El rostro de Balahr estaba tan rojo como si algo lo hubiese mordisqueado, y en él había llagas y tiras de carne viva medio sueltas, y en algunos lugares se veían asomar los huesos, pues Balahr, al igual que sus congéneres, estaba muriendo lentamente debido a una horrible enfermedad putrefactora resultado de haber morado en aquel plano extraño durante demasiado tiempo.
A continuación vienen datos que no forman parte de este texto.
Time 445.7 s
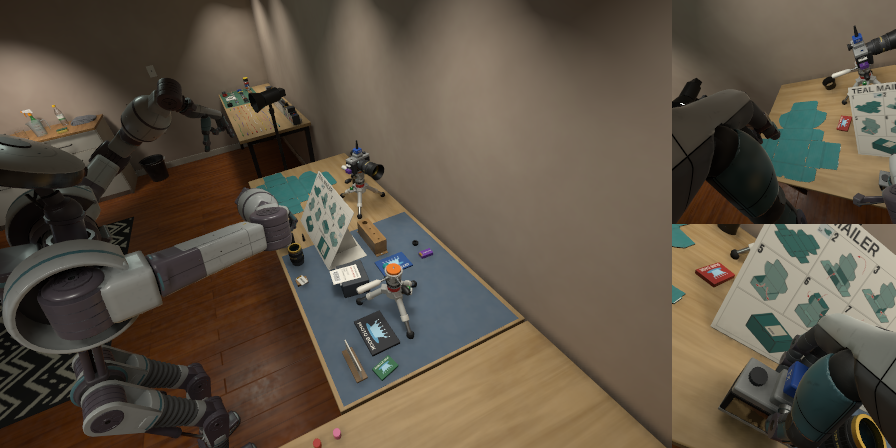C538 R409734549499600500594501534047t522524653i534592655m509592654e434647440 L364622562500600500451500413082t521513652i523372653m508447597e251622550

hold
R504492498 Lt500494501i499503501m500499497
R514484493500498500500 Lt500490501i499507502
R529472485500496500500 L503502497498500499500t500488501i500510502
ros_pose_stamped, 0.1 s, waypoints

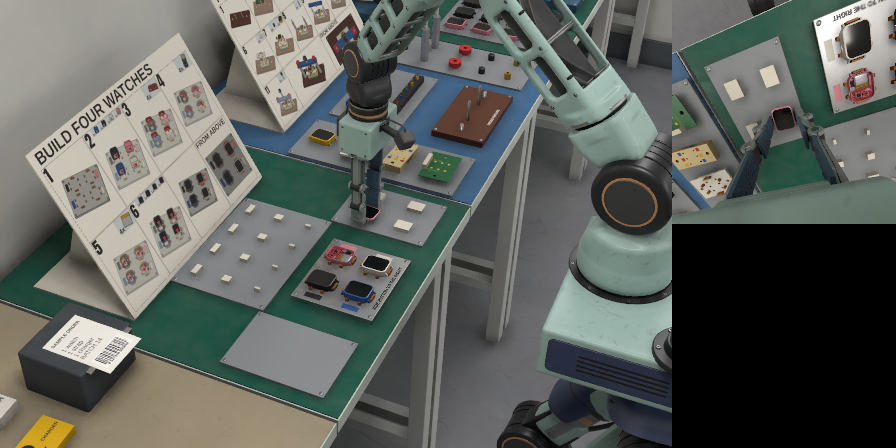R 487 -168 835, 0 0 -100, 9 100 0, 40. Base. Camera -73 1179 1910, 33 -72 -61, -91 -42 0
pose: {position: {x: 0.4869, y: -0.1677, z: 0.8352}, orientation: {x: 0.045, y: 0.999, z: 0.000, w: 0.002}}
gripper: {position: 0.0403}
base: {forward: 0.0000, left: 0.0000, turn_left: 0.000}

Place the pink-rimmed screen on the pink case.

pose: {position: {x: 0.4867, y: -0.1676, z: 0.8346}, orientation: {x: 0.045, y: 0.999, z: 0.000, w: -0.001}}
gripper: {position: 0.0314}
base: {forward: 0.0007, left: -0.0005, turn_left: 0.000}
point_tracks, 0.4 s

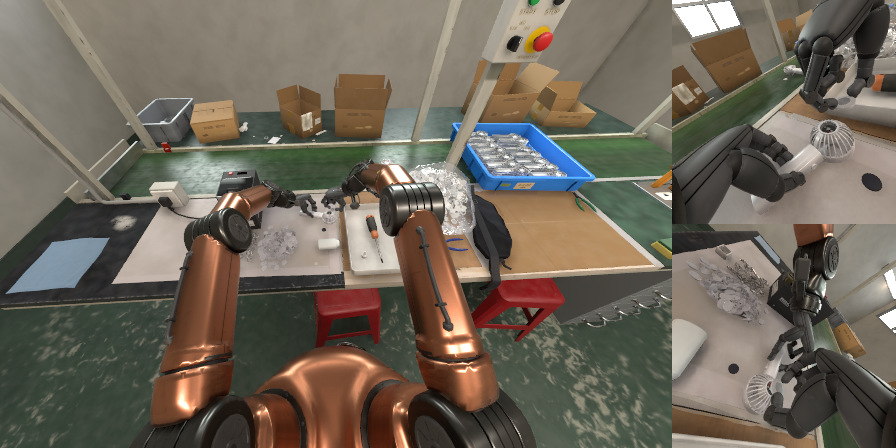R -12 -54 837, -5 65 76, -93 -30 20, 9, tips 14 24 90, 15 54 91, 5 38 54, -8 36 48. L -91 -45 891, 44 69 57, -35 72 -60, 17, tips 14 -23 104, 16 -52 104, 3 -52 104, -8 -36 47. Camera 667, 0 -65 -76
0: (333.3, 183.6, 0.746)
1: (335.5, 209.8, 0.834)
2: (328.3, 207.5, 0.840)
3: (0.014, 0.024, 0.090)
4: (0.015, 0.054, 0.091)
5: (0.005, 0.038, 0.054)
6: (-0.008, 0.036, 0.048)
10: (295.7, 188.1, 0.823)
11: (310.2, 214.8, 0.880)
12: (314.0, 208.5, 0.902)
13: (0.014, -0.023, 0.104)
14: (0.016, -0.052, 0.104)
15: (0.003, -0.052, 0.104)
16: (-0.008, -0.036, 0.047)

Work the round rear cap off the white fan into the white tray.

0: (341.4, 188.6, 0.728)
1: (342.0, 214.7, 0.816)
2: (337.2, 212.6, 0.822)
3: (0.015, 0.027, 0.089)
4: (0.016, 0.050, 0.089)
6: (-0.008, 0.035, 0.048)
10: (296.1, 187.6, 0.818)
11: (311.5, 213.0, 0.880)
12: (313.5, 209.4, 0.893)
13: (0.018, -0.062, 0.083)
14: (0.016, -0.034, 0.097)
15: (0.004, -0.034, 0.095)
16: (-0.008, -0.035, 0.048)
Y en la mejilla izquierda de Balahr había algo que se abría y se cerraba continuamente, y era la boca de Balahr, y encima de la boca y de la nariz medio roída había un único e inmenso párpado de carne muerta que cubría el terrible ojo de Balahr y ocultaba su mirada capaz de congelar a cualquier criatura viva, y en el párpado empezaba un cable unido a la carne mediante un gran gancho, y el cable pasaba por encima del cráneo de Balahr y por debajo de su sobaco, y el extremo del cable era sujetado por la mano de Balahr, su mano de dos dedos.

Los graznidos se hicieron más nerviosos y estridentes, y la cabeza giró buscando a Corum, y Corum creyó oír su nombre surgiendo de los labios de Balahr. Durante un momento le pareció que los labios del Fhoi Myore articulaban la palabra «Corum», pero enseguida supuso que había sido cosa de su imaginación.

Y después el
Corcel Amarillo
galopó hacia delante sin que Corum tuviese que hacer nada, y se lanzó sobre Balahr en el mismo instante en que el Fhoi Myore empezaba a mover la mano para abrir su único ojo. El caballo saltó y se encontró a un lado del gigante, inmediatamente por debajo de él, y Corum pudo saltar de la silla y agarrarse a un lado del carro, y tiró de él irguiéndose y hundió la primera de sus jabalinas en la carne putrefacta de la ingle de Balahr.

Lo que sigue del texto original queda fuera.